The timelines began with the collecting of pennies. The children had to find pennies with dates that corresponded with the years of their lives. For instance, if the child was 10 years old in 2010, they needed to collect pennies with the dates 2000-2010. The pennies were glued to the outside of each pocket of the Pocket Accordian Foldable® timeline. The years of the student's lives were also written on each pocket and a line was drawn to depict the timeline. Family photographs and other artifacts were placed in the pockets aligned with the year during which they occurred.



Wilfrid Gordon McDonald Partridge (Public Television Storytime Books)Then, we talked about different kinds of memories and read the book, Wilfred Gordon McDonald Partridge, by Mem Fox, which defines memories as being “something warm, something from long ago, something that makes you cry, something that makes you laugh, and something as precious as gold.” Students recorded personal memories based on those definitions onto "five different kinds of memories" forms.

This gave us the framework for recording the five personal memories onto their timelines. After learning how to write short anecdotes that reflected different kinds of memories, we then turned the memories into “Where I Come From” poems.
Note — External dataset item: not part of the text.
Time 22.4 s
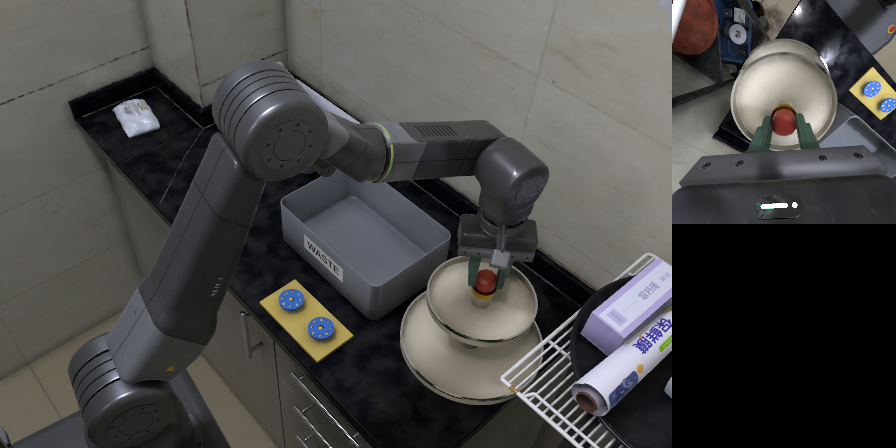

How to Write "Where I Come From" Poems

THE GIVING
By Shea Goudreau, Grade 5

I come from a place where the exchange of gifts happens 
More frequently than the changing of weather, 
And a gift from the heart is regarded as something more precious than gold, 
Because the air is filled with warmth and love, 
And when you give of your time, that is when you really give a beautiful thing.

The "Where I Come From" format is ideal for spoken word. It lends itself well to “Slam Poetry” because it can be turned into a very powerful performance, drawing upon light and dark experiences. Because it is meant to be spoken and performed, it relies upon an unconventional cadence and tempo, using commas to indicate pauses and breaths. This style of poetry reads like long, run-on sentences. If rhyme were used, it would sound like “rap music”.
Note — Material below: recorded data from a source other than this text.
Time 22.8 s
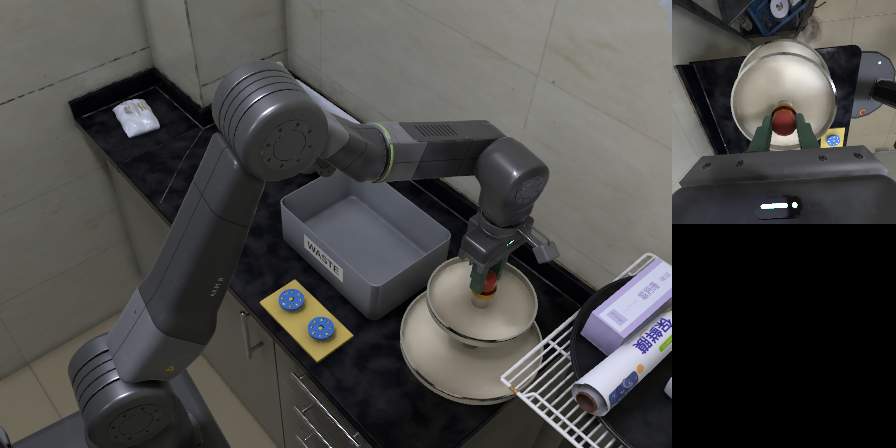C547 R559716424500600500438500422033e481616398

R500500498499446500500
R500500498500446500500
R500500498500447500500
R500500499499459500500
In our class poems, we strung thoughts and images together using the conjunction “and” in the place of a new sentence or new line. During the final revisions, we worked on using author’s craft (figurative language – simile, metaphor) to paint vivid pictures. We discovered that some poems were all picture and no organized thought, while others were too much like a shopping list with no figurative language. Each poem was worked and re-worked by the whole class in revising sessions. We worked right from the computer, using the LCD projector.

The final poems were published into a Bound Book Foldable®. Each child glued a copy of everyone's poems into their Bound Book Foldable®, entitling it We Come From.



WHERE TEARS FALL LIKE SEEDS
ByWill Boudreau, Grade 4

Cocoa
I come from a place where hot cocoa isn’t the only warm thing,
And a cold shiver will walk up your back when you rush in from the cold,
And you know when you wrap up in your mom’s arms you will eventually fall asleep,
And that warmth is like you are on a layer of the sun,
And you just know that you are O.K. 
 
The Hospital is Helpful
I come from a place where the hospital is helpful,
And it feels like the pain is worth it,
And everything will be all right,
Because the doctors are bees and you are the flower,
And you wish that you felt like this every time you go.
 
Seeing the Past

I come from a place where you really want to meet someone who is gone,
And it feels like you are the only one who cares about those old photographs,
And you know it is hopeless to shed tears that fall like seed memories onto your page,
And you just wish that he were next to you telling his stories one seed at a time.
 
Birthdays

I come from a place where birthdays make you laugh,
And it feels like it will never end,
While your hands act like shredders tearing the paper apart,
And you open your last present knowing you are DONE.

Teachers

I come from a place where your teachers are like your best friends,
And it feels like you could be with them forever,
Where equations and formulas are like playing with your friends,
And you know those teachers will help you with anything,
And you wish school would never end.